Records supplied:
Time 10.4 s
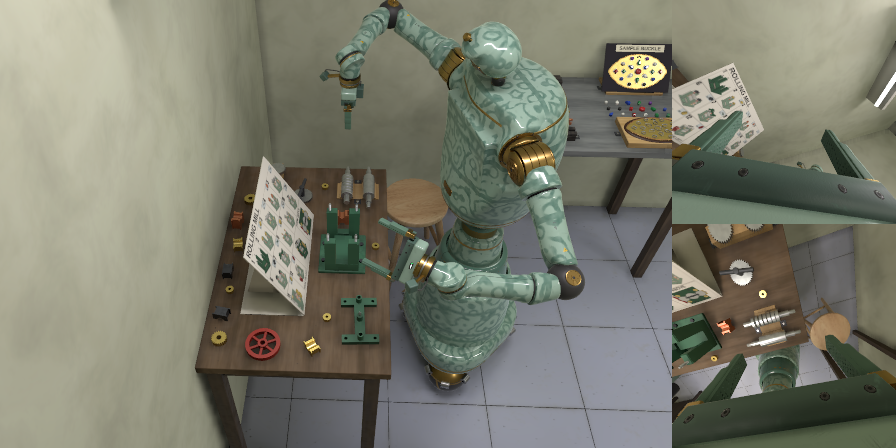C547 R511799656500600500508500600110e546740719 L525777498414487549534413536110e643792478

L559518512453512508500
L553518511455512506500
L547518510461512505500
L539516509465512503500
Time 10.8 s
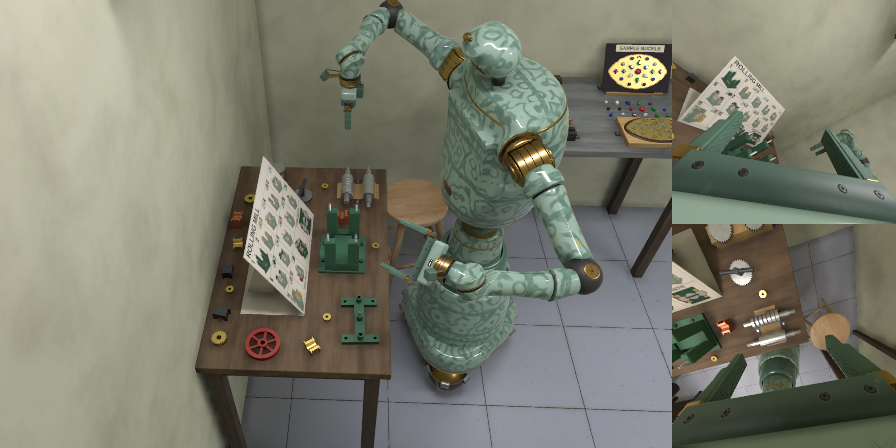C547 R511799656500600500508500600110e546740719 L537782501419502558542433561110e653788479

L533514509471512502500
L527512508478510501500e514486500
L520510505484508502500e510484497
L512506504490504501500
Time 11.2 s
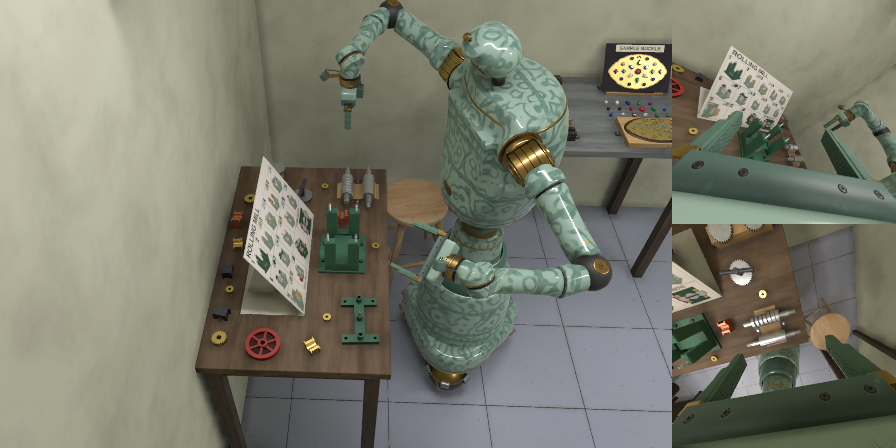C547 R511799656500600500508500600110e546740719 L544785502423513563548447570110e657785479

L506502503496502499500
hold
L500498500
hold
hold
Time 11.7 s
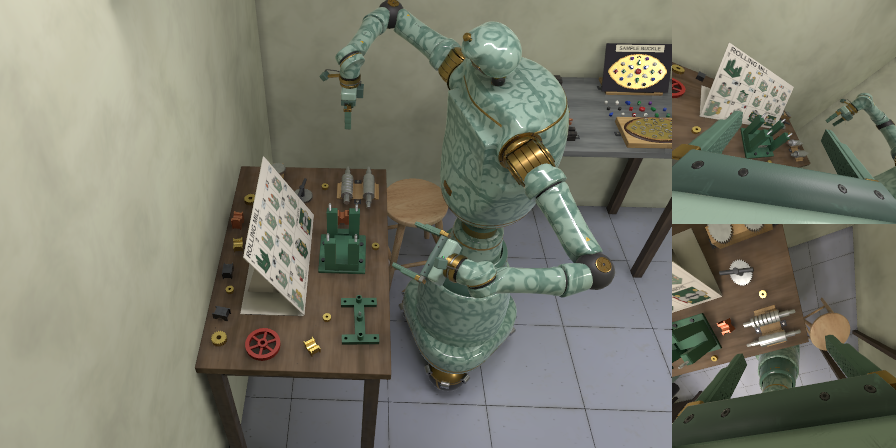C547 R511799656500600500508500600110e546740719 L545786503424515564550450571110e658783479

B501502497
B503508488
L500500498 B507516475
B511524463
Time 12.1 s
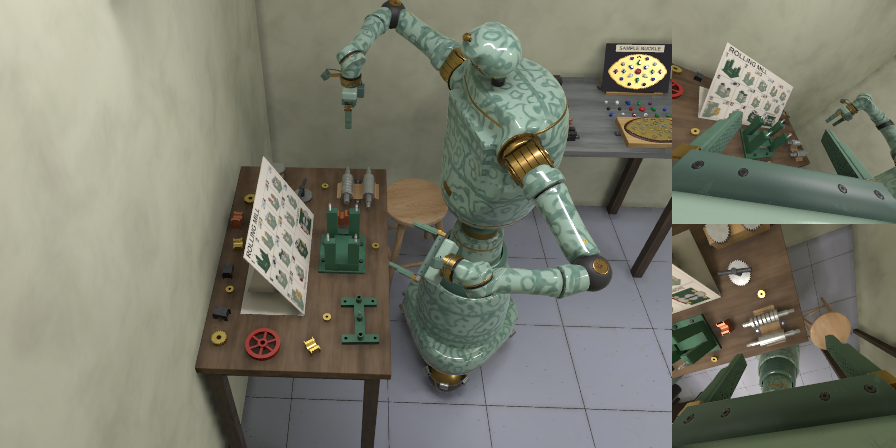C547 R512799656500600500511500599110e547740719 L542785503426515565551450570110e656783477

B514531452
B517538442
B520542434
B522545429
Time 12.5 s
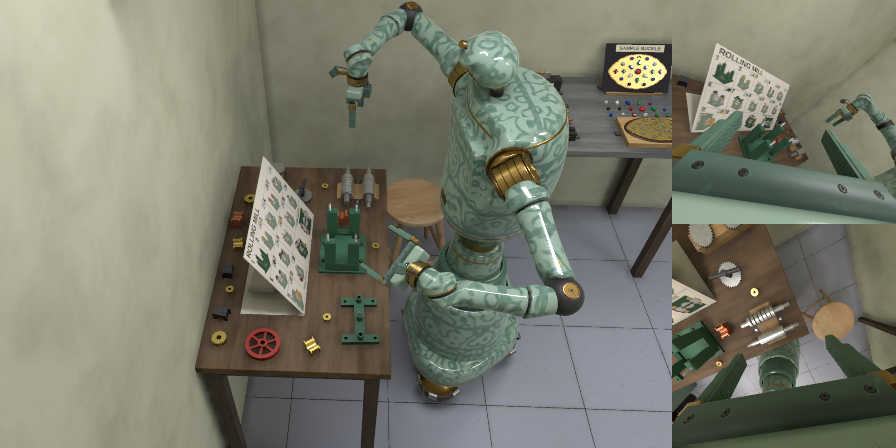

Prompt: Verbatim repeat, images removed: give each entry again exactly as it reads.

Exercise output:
Time 10.4 s
C547 R511799656500600500508500600110e546740719 L525777498414487549534413536110e643792478

L559518512453512508500
L553518511455512506500
L547518510461512505500
L539516509465512503500
Time 10.8 s
C547 R511799656500600500508500600110e546740719 L537782501419502558542433561110e653788479

L533514509471512502500
L527512508478510501500e514486500
L520510505484508502500e510484497
L512506504490504501500
Time 11.2 s
C547 R511799656500600500508500600110e546740719 L544785502423513563548447570110e657785479

L506502503496502499500
hold
L500498500
hold
hold
Time 11.7 s
C547 R511799656500600500508500600110e546740719 L545786503424515564550450571110e658783479

B501502497
B503508488
L500500498 B507516475
B511524463
Time 12.1 s
C547 R512799656500600500511500599110e547740719 L542785503426515565551450570110e656783477

B514531452
B517538442
B520542434
B522545429
Time 12.5 s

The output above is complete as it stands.